If a VeriChip customer, however, had the implant for the purpose of entering his secure office building—by holding the arm with the implant within inches of an access-control reader at the building's entrance—then the ability to clone the number could certainly have value to the attacker.


Ari Juels

Nonetheless, Juels and his coauthors are not recommending that VeriChip add a level of data security to its tags. Making the tags more secure would put people who use the implants for building access control—such as three employees of Citywatcher.com, a video surveillance company in Ohio—in danger.

"An attacker can readily seize and use a physically transferable authenticator, such as an ATM card, without seizing its owner," says the paper. Although an attacker currently would be able to use Westhues' cloner or a similar device to clone a VeriChip tag's ID, this would not be true if the company changed its tags to make cloning impossible, or nearly impossible. The paper goes on to note that in 2005, thieves in Malaysia once severed the finger of a man to steal his Mercedes, which had a biometric security system and would run only after scanning the driver's fingerprint. What, the authors pose, if thieves tried to extract an implanted VeriChip tag in order to access a building?

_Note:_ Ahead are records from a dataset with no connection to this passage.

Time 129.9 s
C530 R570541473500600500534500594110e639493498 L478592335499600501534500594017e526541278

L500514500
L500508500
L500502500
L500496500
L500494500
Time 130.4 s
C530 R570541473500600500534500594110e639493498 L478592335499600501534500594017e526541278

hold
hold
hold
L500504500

"Somewhat paradoxically," the paper concludes, "we maintain that a VeriChip should be vulnerable to spoofing by design, to discourage physical attacks on VeriChip bearers." It maintains, furthermore, that VeriChip implants should not be used to authenticate—that is, to prove the identity of those with the implants—but, rather, just to identify them. A security system using the implants, therefore, would need some other type of authenticating factor.

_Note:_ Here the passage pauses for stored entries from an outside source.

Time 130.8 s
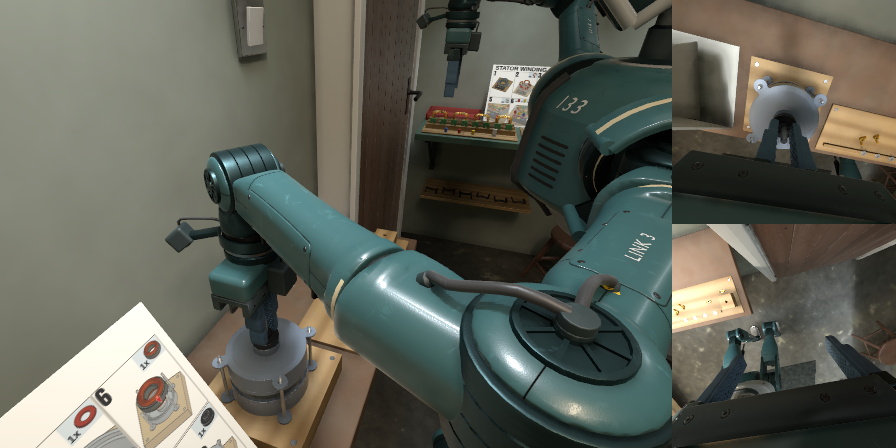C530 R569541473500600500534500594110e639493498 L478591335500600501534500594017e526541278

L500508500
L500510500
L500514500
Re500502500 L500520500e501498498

VeriChip's vice president for medical applications, Richard Seelig, says the article is based on false assumptions. "VeriGuard is meant to enhance current [security] measures rather than to replace them," he says. "That's why the paper's hypothesis is made in a vacuum. In the real world, experts always recommend having at least two means of identification to enter secured locations."

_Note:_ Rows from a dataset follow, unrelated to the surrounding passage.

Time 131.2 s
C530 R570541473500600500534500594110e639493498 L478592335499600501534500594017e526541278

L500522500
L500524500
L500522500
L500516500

Seelig claims he's not sure whether Citywatcher.com is using VeriGuard as a standalone system or in combination with another security system that would require a second means of authentication. Still, he says, "I certainly hope that [VeriGuard] is being deployed with other forms of ID and authentication." Citywatcher.com did not respond to a request for an interview as of press time.

Seelig says he also thinks it would have made more sense for the group that wrote the paper to test some of the scenarios they describe in the paper, such as secretly reading a person's VeriChip implant while on a subway train. Halamka has the implant, he notes, and could have ridden in a subway train with Westhues and his cloner. Without having performed such an experiment, Seelig says, the paper is based purely on assumptions.

The article's authors note that they are not attempting to make any "categorical judgment as to whether or not VeriChip implantation is beneficial." In fact, Beth Israel Deaconess Medical Center is equipped with VeriChip interrogators and can access the VeriMed database to retrieve the medical records of people with implants. However, they do say they are trying to encourage the kind of scrutiny of the implants that led them to write the paper.

An electronic version of the JAMIA article on VeriChip will be available later this month on the publication's Web site (nonsubscribers can read an abstract of the paper, or pay a $5 fee to read the complete article). It will also be published in the November/December issue of the magazine.